In June 2011, Joby Harold was hired to rewrite the screenplay. By September, Warner Bros. approached Brad Pitt to star; after he declined, the studio then approached Tom Cruise. Once Cruise accepted, the script changed the age of the leading role to fit the actors. In December 2011, Cruise officially joined the film. Emily Blunt entered negotiations to star opposite Cruise in April 2012. Screenwriting duo Roberto Orci and Alex Kurtzman also delivered a draft of their own but their script wasn't used in the final version.

Six months before filming started, Liman discarded two-thirds of Harper's original script. Jez Butterworth and John-Henry Butterworth were hired to rewrite the script. Screenwriter Simon Kinberg took over from the Butterworths, and eight weeks before the start of filming, Kinberg was replaced by Christopher McQuarrie. McQuarrie was introduced to the project while directing Cruise in Jack Reacher. While reading the earlier script McQuarrie "understood very clearly what the premise of the story was and what they were looking for in terms of characters". Even if the previous scripts were darker, Cruise stressed the importance of the story's humor to McQuarrie. The actor compared Cage's violent demises to Wile E. Coyote and the Road Runner, declaring, "It's fun coming up with new ways to kill yourself."

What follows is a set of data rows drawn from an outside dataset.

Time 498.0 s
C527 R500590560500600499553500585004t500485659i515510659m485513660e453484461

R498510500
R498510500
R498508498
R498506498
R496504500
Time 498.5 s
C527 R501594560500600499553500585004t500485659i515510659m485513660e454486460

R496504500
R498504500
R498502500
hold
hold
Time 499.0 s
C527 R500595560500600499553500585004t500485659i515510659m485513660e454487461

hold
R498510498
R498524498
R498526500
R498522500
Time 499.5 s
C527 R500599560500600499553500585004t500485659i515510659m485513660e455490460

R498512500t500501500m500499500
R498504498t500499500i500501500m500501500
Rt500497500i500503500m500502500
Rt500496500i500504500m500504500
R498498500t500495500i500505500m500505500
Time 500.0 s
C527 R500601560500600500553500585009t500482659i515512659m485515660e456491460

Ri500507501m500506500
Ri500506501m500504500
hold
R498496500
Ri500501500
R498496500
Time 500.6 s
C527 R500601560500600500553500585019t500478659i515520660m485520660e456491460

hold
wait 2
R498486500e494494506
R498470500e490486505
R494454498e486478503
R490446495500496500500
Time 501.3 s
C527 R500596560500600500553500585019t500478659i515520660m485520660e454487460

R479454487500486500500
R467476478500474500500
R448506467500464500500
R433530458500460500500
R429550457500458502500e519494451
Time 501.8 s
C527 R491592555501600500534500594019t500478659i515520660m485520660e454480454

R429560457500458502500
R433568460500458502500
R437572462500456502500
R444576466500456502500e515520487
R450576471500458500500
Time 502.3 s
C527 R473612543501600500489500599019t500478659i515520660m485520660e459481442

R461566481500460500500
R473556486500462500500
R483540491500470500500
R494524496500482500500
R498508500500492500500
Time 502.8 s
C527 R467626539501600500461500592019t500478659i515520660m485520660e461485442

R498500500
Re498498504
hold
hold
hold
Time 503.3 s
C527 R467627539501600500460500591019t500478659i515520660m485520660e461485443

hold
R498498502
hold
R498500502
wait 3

The screenplay did not yet have a satisfactory ending, and, despite the producers and studio executives worried about starting filming without a set conclusion, Liman opted to finish the script during principal photography. McQuarrie at one point suggested adding a twist involving the Mimics figuring out Cage's attack on Paris and resetting time during his strike, but discarded it as "you were so exhausted by the time you got to that point." Eventually, McQuarrie considered that focusing on the comedic aspects meant "it needed to end in a way that wasn't harsh", and thus opted to end the plot where it started, on the helicopter bringing Cage to London, fulfilling the notion that "comedies generally have to go back to the way things were".

===Filming===
Production began at Warner Bros. Studios Leavesden near London, which Warner Brothers had purchased as a permanent studio site. WB had been renting space there for its production of the Harry Potter films, but had been leaving the sets up permanently for nearly a decade and eventually chose to make the site semi-permanent. The parts with Tom Cruise in the opening scene were filmed in Liman's editing room, with the actor doing his own make-up and hair, leading the director to say it "may be the most independent thing I've ever done." Though Liman intended to film the beach battle on location, the studio instead ended up building a beach set at the studio site. The set was surrounded by chroma key green screens, which the visual effects artists later used to extend the beach with plates shot at Saunton Sands in North Devon. It was intended for the battle scenes to be reminiscent of coastal battles during World War II such as the Invasion of Normandy and the Battle of Dunkirk.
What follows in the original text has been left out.